Documents are stored as an array in documents.json.

Shape:

{
  "id": "rowley-1772",
  "title": "A Practical Treatise on Diseases of the Breast of Women",
  "shortTitle": "Rowley, 1772",
  "year": 1772,
  "place": "Londres",
  "language": "inglés",
  "recordType": "manual de partería",
  "sourceHost": "Internet Archive",
  "contributorName": "Seed corpus",
  "contributorRole": "sistema",
  "notes": "Manual sobre padecimientos mamarios...",
  "summary": "Manual sobre padecimientos mamarios...\n\n...",
  "textPath": "/absolute/path/to/public/raw/ocr/rowley-1772.txt",
  "originalFilePath": "",
  "sourceLinks": [],
  "createdAt": "2026-04-13T00:00:00.000Z",
  "reviewStatus": "seed"
}

For uploaded documents:

  • textPath usually points into runtime-data/uploads/;
  • originalFilePath may contain the stored uploaded binary;
  • reviewStatus defaults to nuevo.

Serialized Document Fields

When documents are returned through the API, the server adds:

  • uploadTextUrl
  • uploadFileUrl

These are URL-safe public paths for client access.

Text Resolution Rules

When analysis needs a document’s text:

  1. if textPath exists and the file is present, use that file;
  2. otherwise use summary;
  3. otherwise use notes;
  4. otherwise use an empty string.

This means a document can participate in analysis even when no OCR file exists, as long as at least summary text is available.
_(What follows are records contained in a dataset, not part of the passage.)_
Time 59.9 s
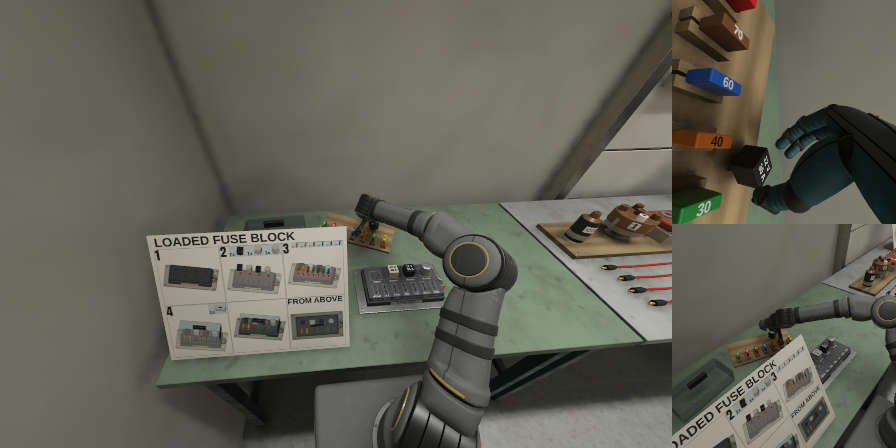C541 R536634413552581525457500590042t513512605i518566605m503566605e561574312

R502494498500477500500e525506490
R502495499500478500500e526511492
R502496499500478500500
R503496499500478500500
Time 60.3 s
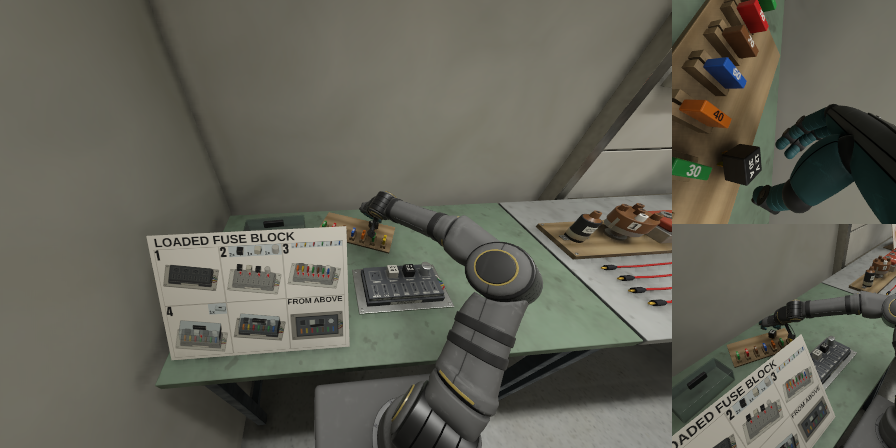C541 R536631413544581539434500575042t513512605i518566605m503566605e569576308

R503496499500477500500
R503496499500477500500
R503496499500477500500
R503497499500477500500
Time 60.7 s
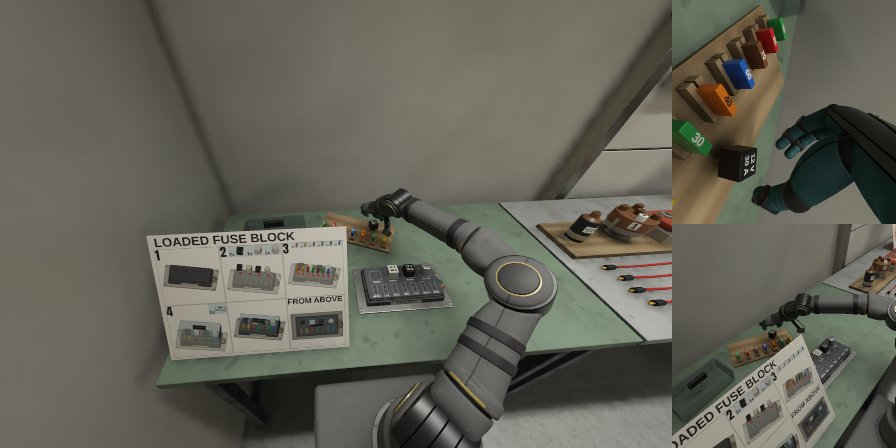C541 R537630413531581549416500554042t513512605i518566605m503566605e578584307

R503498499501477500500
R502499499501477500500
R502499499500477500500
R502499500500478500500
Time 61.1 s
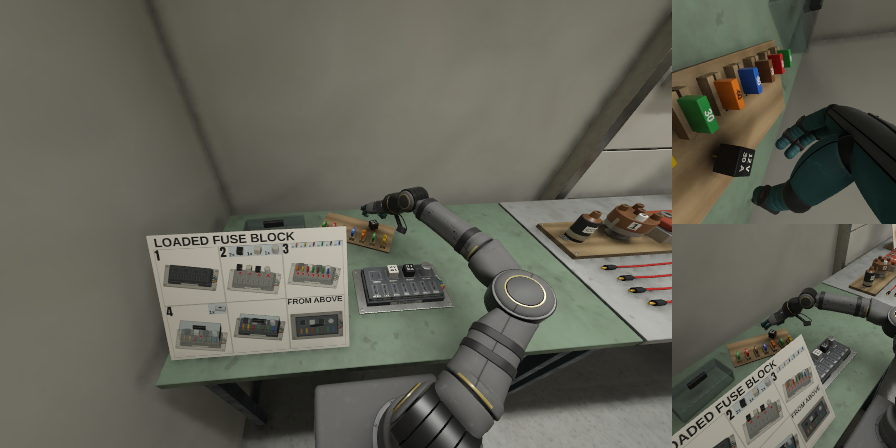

Analysis-Derived Structures

The following structures are not persisted as primary storage. They are derived at runtime:

  • analysis.summary
  • analysis.timeline
  • analysis.topTerms
  • analysis.cooccurrences
  • analysis.mentions
  • analysis.documentsWithMentions
  • chunk vectors used for contextual similarity

These are recalculated in-process and cached in memory until invalidated.

Mention Model

Mentions are generated from chunk-level term matching.

Typical shape:

{
  "id": "rowley-1772:chunk:0:cancer-breast:0",
  "documentId": "rowley-1772",
  "documentTitle": "Rowley, 1772",
  "year": 1772,
  "place": "Londres",
  "recordType": "manual de partería",
  "termId": "cancer-breast",
  "canonicalTerm": "cancer of the breast",
  "matchedText": "cancer",
  "snippet": "....",
  "chunkId": "rowley-1772:chunk:0"
}

Chunk Model

Chunks are internal analysis structures built by splitting text into overlapping windows.

Current defaults in server/analysis.mjs:

  • chunk size: 900 characters
  • overlap: 220 characters

These are implementation details but materially affect similarity quality and performance.

Persistence Lifecycle

First Boot

On first boot:

  • terms.json is created from seed terms in server/store.mjs;
  • documents.json is created from src/data/records.json;
  • uploads/ directory is created.

After First Boot

After those files exist:

  • runtime JSON becomes authoritative;
  • editing repository seed files does not retroactively rewrite runtime JSON;
  • operators must explicitly migrate or regenerate runtime data if they want repository changes applied to an existing deployment.

Operational Implications

  • runtime-data/ must be backed up.
  • Restoring runtime-data/ restores live mutable state.
  • Deleting runtime-data/ effectively resets the instance to seed state plus any repository OCR assets.
  • Multiple writable instances sharing no storage will diverge immediately.

Recommended Future Data Work

  1. formal schema validation for terms and documents;
  2. explicit migration scripts for runtime state;
  3. provenance and change history for editorial actions;
  4. richer review-state and moderation fields;
  5. import/export tooling for batch curation.